There is a variety story situated in the center of the four-building apartment complex I live in. A couple of years ago MindWife and I were down there just picking up a few things on a weekend after the mall had closed. As we approached the counter to pay for our stuff, some woman comes out of an aisle, spots me and says, “Hi!” very enthusiastically. She was thin – one might even say stringy – and a little taller than me with dirty blonde hair. She also looked high, a condition in which she further looked like she spent a great deal of time. What is it with me and druggies? Do I look like a blunt?
“Hi,” I respond politely.
She looks at me expectantly for a moment. “Don’t you remember me?”
I’d have remembered that, if only because she looked like someone I’d rather forget.
I’d barely managed to respond in the negative before she stepped in and hugged me, murmuring “Oh, it’s so good to see you!” She smelled like beer and pot. Mostly pot.
MindWife was behind me, no doubt torn between wanted to snicker and trying to work out what the hell is going on. It’s just as well. The deer-in-the-headlights look my face was no doubt plastered with would have pushed her well into “snicker” territory. I said nothing and kept my arms firmly at my side.

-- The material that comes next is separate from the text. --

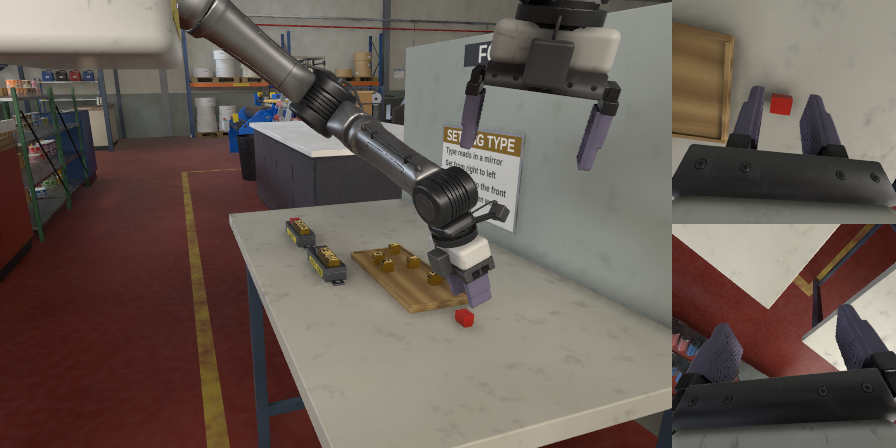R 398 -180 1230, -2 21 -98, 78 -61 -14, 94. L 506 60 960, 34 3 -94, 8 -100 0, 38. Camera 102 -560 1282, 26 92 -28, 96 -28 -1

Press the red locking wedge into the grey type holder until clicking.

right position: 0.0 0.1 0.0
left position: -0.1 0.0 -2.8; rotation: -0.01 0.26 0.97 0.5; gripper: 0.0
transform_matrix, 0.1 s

She disengaged, my negative response evidently having finally made its way through the haze of smoke and into her consciousness. “You know, at [so-and-so’s] party?”
“No, I’m sorry, I don’t know him.”
“Oh,” she said, brimming with only slightly less glee. “I’m sure it was you!”

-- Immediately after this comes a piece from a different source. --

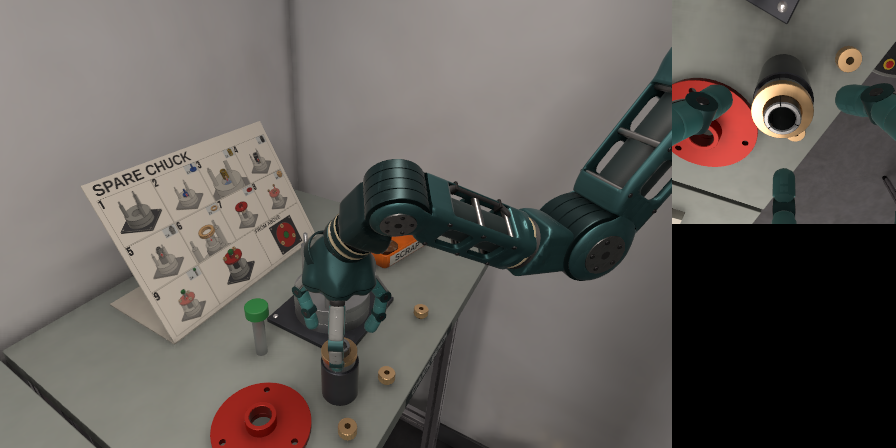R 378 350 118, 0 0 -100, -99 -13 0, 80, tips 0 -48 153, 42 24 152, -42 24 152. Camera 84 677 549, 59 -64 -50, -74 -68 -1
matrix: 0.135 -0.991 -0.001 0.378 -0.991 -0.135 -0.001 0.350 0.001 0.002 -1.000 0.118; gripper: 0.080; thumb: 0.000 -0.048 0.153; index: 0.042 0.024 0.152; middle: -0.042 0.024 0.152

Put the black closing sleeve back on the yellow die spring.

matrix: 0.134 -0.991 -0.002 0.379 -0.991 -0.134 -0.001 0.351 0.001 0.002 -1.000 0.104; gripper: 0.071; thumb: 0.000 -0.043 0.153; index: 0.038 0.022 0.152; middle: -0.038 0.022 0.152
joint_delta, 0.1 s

Again, I disclaimed responsibility for being that person.
“Wow, you look just like him!” she said.
Granted, there was a chance it was simply mistaken identity, a position strengthened in particular by her condition. Still, it had a nasty pickup vibe. Not the worst come-on ever, but squicky nonetheless. MindWife teased me about it the whole walk back.

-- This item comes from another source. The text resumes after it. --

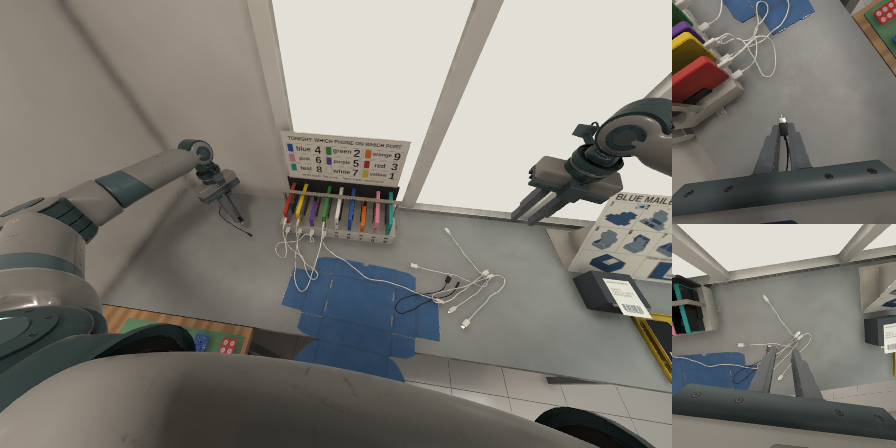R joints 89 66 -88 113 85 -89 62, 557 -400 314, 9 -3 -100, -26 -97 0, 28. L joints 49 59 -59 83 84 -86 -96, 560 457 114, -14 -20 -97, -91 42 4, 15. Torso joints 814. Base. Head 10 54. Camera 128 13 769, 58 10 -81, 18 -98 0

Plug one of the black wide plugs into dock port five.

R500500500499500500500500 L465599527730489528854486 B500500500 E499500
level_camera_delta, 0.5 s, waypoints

3. Thomas Dolby was right.
It’s the late 80s. I moved in with a buddy of mine up in Seabright, Ontario, just outside of Orillia. His parents had had a house built just off of Lake Dalrymple, so it was a nice (if hardcore boondocky) setting. He and I found ourselves cruising around downtown Orillia one nice, sunny afternoon. The music was blaring out of the open windows in his car which, all things considered, didn’t even qualify as a beater. We’re stopped at the lights and a couple of girls walk up to the passenger side (where I was sitting) to ask what we’re listening to. They were moderately cute. The conversation is generally brief but results in them asking us to meet them at a local Harvey’s for some food in a few hours, which we do. While there it became pretty obvious within mere moments that these two were – being as charitable as I possibly can – not the brightest bulbs in the shed. Now, I was still a teen, with all of the hormones that this entails, but they were so bubbly shockingly dumb I swear I could see string trailing from the backs of their necks. Some guys were just fine with that if all they want is a romp in the sack – perhaps I should have been, too – but Great Og, just hearing them speak was to the libido what ipecac was to the stomach. I said little for fear that I could become dumber by osmosis and we went our separate ways an hour or so later.
That weekend my buddy was DJing a dance held at the main church in downtown Orillia, and I went along for the ride. As I as mingling about the dance floor my attention is called from behind me.
“Hi!” said Bubblehead #1 with Bubblehead #2 in tow. “Remember us?”
If I’m being completely honest, my buddy and I could have gotten some that night. It would have been as easy as … well, them. But Teh Dumb. Oh Lord, Teh Dumb. It had its own event horizon. My brain assumed control of the situation – a remarkable feat given the persuasive power of my teenage loins.
“Yes,” I said, a wry grin on my lips. “Yes, I do. You, uh … left quite an impression.”
She blushed with delight. “Why thank you!” she squealed.
The set-up was too perfect. I just couldn’t in good conscience pass up the opportunity. Sorry, my helmeted friend. This one’s for your own good.
In my driest voice and wryest twist of the lips, I said, “I didn’t say it was good.”
The blush deepened. With embarrassment, this time. She groaned. Bubblehead #2 found some amusement in it though, exlaiming, “Oh, buuuuurn!” as they scurried away. If she had a tail, she’d have tripped over it.